No Divian saw a Shaddill in person; all communication was conducted through robotic go-betweens who looked exactly like the Divians themselves. No one even saw the Shaddills’ spaceship except three people from an outpost on a remote moon. By sheer chance, this outpost suffered an accident involving a poorly designed something that was supposed to keep a second thing properly fueled, so that the second thing could prevent a third thing from catching fire, but then the third thing did catch fire and even though the fire was put out, the smoke suffocated a beetle-like creature that served as some sort of safeguard for the outpost’s life support systems… and in short, disastrous events transpired, threatening death to all concerned.
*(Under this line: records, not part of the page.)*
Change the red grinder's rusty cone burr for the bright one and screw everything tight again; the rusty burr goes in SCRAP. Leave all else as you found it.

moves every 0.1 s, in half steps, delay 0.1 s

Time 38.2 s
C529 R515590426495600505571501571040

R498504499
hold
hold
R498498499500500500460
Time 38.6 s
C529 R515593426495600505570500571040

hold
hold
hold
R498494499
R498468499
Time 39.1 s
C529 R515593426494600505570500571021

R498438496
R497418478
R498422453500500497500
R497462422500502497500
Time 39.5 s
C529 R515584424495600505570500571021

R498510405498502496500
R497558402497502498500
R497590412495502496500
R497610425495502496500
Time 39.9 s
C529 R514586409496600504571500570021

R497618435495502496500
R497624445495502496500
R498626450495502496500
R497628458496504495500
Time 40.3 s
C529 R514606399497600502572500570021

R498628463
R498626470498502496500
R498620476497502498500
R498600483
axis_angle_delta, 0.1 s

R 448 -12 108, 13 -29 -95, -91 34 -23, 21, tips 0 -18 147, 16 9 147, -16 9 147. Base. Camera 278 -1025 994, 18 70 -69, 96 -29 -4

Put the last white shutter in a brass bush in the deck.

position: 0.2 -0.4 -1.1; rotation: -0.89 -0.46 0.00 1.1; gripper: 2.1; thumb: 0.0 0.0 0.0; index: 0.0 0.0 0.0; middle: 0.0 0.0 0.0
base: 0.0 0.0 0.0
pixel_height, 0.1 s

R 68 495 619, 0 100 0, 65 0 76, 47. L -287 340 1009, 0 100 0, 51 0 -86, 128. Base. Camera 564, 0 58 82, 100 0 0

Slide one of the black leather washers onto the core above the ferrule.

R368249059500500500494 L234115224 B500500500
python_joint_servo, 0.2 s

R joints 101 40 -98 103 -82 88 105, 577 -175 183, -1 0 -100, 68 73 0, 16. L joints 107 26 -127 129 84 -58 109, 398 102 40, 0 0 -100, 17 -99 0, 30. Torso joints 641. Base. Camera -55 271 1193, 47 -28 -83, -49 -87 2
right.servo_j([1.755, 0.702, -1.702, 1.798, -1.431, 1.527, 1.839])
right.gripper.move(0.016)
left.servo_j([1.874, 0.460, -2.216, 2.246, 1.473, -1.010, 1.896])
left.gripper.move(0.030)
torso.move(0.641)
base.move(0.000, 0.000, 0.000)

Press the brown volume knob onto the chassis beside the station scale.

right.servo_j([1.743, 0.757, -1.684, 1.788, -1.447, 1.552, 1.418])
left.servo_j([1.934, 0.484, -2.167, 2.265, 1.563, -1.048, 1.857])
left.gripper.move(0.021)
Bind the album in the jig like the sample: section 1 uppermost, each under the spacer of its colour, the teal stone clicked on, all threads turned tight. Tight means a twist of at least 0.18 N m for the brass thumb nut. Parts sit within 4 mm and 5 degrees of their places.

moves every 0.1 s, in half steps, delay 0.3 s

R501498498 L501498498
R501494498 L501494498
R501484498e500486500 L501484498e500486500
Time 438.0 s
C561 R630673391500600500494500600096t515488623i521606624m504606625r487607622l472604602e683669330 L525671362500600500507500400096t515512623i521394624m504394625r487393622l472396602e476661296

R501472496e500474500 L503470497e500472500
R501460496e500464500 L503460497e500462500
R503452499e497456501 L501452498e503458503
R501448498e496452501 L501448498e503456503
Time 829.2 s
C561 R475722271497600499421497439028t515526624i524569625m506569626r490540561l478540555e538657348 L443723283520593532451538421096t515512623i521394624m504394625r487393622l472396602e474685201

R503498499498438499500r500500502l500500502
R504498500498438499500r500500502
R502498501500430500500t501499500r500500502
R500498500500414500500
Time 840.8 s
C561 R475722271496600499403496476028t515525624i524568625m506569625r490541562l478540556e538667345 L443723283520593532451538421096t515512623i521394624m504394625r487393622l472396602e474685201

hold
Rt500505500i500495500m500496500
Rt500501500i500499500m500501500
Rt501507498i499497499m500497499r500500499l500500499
Since no poky Divian vessel could reach the outpost in time, the Shaddill were prevailed upon to sail to the rescue. Their ship swooped in, picked tip the Divian personnel, and sent them back to safety inside the first Zarett ever — but not before the people from the outpost had seen that the Shaddill drove a ship made of sticks.

Such a chivalrous rescue put the Shaddill in an excellent light… and the Divians were already inclined to regard the Shaddill as visitors of wondrous philanthropy. The Shaddill had introduced themselves as emissaries from the League of Peoples, ready to induct "acceptable" Divians into the League. In order to be acceptable, persons had to agree to the League’s only rule: never to slay another sentient being, either by deliberate deed or willful negligence. Creatures who obeyed this law were considered sentient themselves and were guaranteed protection; everyone else was considered non-sentient, possibly a dangerous threat to the universe. The League did not actively seek to destroy dangerous non-sentient beings, but they never ever allowed dangerous non-sentients to move from one star system to another.

The Shaddill offered Lajoolie’s ancestors a choice: to abide by the League’s law (in which case the Divians would be granted the means to venture into the galaxy at large) or to reject the law (in which case they would be killed if they tried to leave home).